Cautionary Note Concerning Forward Looking Statements

This news release contains forward-looking statements that relate to, among other things, the Company’s objectives, goals, strategies, intentions, plans, beliefs, expectations and estimates. These forward-looking statements include, among other things, statements relating to our expectations regarding revenues, expenses, cash flows, future profitability, recovery of businesses, the fundamentals of the businesses, availability of credit, the effect of the sale of an interest in the Businesses, our strategic initiatives and restructuring, including our expectations to grow certain operations, invest in key strategic areas, and to realize cost efficiencies and actions taken to alleviate the impact on the pandemic. These forward-looking statements are based on certain assumptions, including continued economic growth and recovery and the realization of cost savings in a timely manner and in the expected amounts, which are subject to risks, uncertainties and other factors which may cause results, performance or achievements of the Company to be materially different from any future results, performance or achievements expressed or implied by such forward-looking statements, and undue reliance should not be placed on such statements.

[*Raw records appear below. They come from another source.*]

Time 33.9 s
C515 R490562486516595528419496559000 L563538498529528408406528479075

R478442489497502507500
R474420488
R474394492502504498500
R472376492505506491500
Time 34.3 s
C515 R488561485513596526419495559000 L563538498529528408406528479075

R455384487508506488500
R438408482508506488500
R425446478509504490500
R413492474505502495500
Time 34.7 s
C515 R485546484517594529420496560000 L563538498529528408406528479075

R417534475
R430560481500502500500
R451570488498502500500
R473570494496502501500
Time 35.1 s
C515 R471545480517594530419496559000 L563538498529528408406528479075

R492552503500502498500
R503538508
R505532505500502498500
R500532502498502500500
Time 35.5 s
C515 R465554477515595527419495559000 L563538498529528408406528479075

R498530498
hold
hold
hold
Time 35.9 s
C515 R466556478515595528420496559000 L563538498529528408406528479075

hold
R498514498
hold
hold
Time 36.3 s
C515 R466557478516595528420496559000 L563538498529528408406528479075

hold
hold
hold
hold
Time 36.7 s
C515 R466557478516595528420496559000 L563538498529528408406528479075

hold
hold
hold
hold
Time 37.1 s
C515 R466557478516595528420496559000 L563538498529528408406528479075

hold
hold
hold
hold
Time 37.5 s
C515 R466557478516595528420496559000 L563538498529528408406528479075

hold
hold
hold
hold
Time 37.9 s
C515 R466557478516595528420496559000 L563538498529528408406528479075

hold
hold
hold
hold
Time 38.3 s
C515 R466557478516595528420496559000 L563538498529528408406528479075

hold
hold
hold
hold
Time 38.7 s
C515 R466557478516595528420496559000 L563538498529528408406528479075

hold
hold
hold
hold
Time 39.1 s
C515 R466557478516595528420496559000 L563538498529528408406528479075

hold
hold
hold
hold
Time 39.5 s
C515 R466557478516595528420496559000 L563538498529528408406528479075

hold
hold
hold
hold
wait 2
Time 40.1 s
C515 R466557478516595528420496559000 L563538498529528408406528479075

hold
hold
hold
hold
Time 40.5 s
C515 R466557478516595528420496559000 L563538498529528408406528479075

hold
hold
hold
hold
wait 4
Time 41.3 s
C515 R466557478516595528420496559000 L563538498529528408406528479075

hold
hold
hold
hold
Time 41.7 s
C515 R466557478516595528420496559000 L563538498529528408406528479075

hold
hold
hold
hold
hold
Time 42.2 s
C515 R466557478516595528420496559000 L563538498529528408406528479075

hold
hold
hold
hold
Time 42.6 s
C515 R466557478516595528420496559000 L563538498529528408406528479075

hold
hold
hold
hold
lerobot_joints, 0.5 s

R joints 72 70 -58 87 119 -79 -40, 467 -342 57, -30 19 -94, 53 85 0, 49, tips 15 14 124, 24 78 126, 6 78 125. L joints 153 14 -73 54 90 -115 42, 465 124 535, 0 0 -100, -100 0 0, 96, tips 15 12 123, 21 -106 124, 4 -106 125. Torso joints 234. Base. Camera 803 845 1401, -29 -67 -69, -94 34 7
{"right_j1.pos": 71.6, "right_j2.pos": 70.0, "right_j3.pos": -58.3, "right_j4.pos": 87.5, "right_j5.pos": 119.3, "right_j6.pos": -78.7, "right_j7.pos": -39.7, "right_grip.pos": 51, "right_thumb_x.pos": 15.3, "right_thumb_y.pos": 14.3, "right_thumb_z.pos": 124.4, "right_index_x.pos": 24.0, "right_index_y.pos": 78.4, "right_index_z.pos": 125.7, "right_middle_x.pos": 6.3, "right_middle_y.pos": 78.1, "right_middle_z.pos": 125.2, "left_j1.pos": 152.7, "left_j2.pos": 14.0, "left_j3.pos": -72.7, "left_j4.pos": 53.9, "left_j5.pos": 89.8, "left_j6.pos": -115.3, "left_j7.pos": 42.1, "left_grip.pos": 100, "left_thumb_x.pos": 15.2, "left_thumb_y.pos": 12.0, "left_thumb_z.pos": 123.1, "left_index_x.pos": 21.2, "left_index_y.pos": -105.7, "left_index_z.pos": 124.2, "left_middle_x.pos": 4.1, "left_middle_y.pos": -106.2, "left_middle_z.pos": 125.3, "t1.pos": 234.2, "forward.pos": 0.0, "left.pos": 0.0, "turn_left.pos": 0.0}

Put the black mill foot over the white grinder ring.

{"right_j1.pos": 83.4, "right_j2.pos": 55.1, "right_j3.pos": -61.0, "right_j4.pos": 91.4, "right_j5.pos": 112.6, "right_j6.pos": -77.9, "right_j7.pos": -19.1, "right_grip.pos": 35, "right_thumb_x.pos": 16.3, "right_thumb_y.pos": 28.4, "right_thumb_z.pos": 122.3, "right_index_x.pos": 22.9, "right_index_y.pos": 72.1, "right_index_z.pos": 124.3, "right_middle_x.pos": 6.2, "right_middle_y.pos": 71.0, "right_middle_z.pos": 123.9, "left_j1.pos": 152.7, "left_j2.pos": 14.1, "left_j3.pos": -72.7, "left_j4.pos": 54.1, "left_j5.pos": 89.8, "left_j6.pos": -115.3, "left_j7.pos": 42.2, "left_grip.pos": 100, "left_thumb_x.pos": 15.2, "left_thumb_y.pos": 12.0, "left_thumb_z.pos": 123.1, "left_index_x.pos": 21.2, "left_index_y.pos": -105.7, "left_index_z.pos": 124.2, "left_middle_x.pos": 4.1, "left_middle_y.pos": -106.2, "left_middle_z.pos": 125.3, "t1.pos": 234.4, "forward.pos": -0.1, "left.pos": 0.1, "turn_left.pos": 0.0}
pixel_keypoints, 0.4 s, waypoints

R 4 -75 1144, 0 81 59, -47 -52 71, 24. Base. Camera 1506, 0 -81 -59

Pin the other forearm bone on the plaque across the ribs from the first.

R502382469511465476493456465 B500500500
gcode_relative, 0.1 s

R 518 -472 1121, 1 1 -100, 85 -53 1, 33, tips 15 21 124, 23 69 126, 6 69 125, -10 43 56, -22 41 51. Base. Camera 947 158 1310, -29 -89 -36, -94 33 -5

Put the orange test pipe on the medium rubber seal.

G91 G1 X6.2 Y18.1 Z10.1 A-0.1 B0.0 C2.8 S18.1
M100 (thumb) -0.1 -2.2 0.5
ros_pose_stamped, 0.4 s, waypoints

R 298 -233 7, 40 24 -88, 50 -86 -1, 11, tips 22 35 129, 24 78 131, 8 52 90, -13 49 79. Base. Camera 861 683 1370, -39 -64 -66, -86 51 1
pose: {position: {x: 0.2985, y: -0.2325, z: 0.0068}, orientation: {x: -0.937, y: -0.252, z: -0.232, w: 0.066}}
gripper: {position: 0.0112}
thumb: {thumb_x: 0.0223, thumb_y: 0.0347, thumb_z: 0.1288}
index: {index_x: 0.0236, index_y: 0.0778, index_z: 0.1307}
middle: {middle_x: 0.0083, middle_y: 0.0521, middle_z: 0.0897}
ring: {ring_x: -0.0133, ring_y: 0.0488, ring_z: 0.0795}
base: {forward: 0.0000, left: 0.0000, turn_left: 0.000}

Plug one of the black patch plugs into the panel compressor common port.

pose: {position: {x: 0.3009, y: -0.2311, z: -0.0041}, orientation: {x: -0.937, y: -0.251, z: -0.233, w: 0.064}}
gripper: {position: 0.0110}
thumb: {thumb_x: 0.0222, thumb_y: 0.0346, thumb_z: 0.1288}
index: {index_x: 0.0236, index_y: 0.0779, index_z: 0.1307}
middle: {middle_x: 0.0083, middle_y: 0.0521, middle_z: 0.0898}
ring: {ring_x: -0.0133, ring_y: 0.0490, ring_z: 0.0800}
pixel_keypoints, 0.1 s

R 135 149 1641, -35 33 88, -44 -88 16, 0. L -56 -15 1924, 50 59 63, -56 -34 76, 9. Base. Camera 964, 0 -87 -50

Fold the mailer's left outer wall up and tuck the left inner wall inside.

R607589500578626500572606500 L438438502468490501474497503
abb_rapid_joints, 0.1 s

Important factors that could cause actual results to differ materially from these expectations include failure to implement or achieve the intended results from our strategic initiatives, the failure to reduce debt and the other risk factors listed in our Annual Information Form under the heading “Risk Factors” and in our MD&A under the heading “Business Environment and Risks”, many of which are out of our control. These other risk factors include, but are not limited to, the impact of Coronavirus, that future cash flow from operations, including the Businesses, and the availability under existing banking arrangements are believed to be adequate to support financial liabilities and that the Company expects to be successful in its objection with CRA, the ability of the Company to sell advertising and subscriptions related to its publications, foreign exchange rate fluctuations, the seasonal and cyclical nature of the agricultural and energy sectors, discontinuation of government grants, general market conditions in both Canada and the United States, changes in the prices of purchased supplies including newsprint, the effects of competition in the Company’s markets, dependence on key personnel, integration of newly acquired businesses, technological changes, tax risk, financing risk, debt service risk and cybersecurity risk.

The forward-looking statements made in this news release relate only to events or information as of the date on which the statements are made. Except as required by law, the Company undertakes no obligation to update or revise publicly any forward-looking statements, whether as a result of new information, future events or otherwise, after the date on which the statements are made or to reflect the occurrence of unanticipated events.